Mots-clés : graphe de connaissance IA, knowledge graph agent IA, base de connaissance agent IA, RAG architecture knowledge graph, KG micro macro IA
Comment un agent IA sait-il ce qu'il sait ? C'est une question qui paraît simple, mais dont la réponse change tout à la manière dont on conçoit un système intelligent. Un agent qui répond à vos questions ne « pense » pas dans le vide — il navigue dans une représentation structurée du monde. Et la qualité de cette représentation détermine directement la qualité de ses réponses.
Qu'est-ce qu'un graphe de connaissance IA ? Un graphe de connaissance (Knowledge Graph, KG) est une base de données qui stocke des relations entre entités sous forme de triplets : sujet → relation → objet. Appliqué à un système d'agents IA, il constitue la mémoire structurée et navigable de l'infrastructure — faits, dépendances, historique, contexte fonctionnel.
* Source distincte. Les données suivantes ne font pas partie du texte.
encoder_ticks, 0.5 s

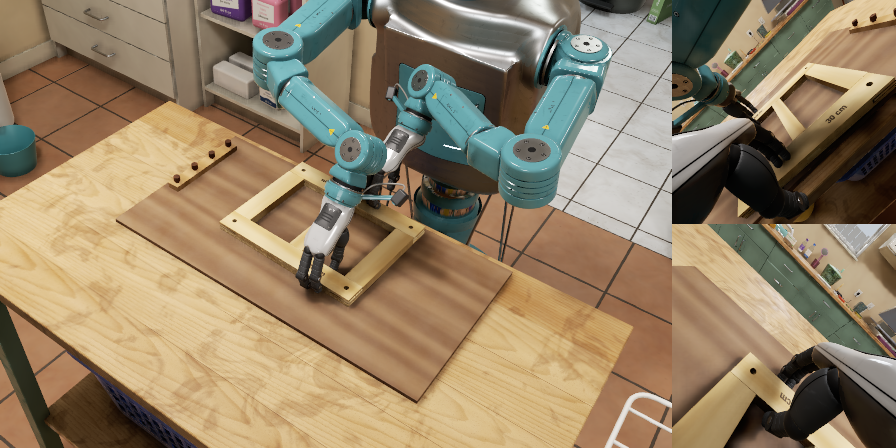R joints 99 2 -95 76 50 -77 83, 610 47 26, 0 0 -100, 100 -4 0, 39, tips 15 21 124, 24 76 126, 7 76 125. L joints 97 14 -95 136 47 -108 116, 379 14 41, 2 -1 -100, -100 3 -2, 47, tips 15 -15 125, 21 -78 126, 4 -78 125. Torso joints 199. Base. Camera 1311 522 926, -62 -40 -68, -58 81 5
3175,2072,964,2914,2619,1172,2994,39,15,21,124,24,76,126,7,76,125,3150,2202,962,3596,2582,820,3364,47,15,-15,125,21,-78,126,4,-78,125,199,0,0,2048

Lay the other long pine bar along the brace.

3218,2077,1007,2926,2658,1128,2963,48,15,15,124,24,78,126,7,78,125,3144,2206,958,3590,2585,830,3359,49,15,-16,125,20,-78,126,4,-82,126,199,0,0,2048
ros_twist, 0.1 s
Dans mon infrastructure d'agents autonomes, j'utilise une architecture que j'appelle « deux cerveaux » : un graphe de connaissance micro pour les faits bruts, et un graphe de connaissance macro pour le contexte fonctionnel. Après un audit complet de cette architecture cette semaine, je partage les chiffres réels et ce que cette dualité change concrètement.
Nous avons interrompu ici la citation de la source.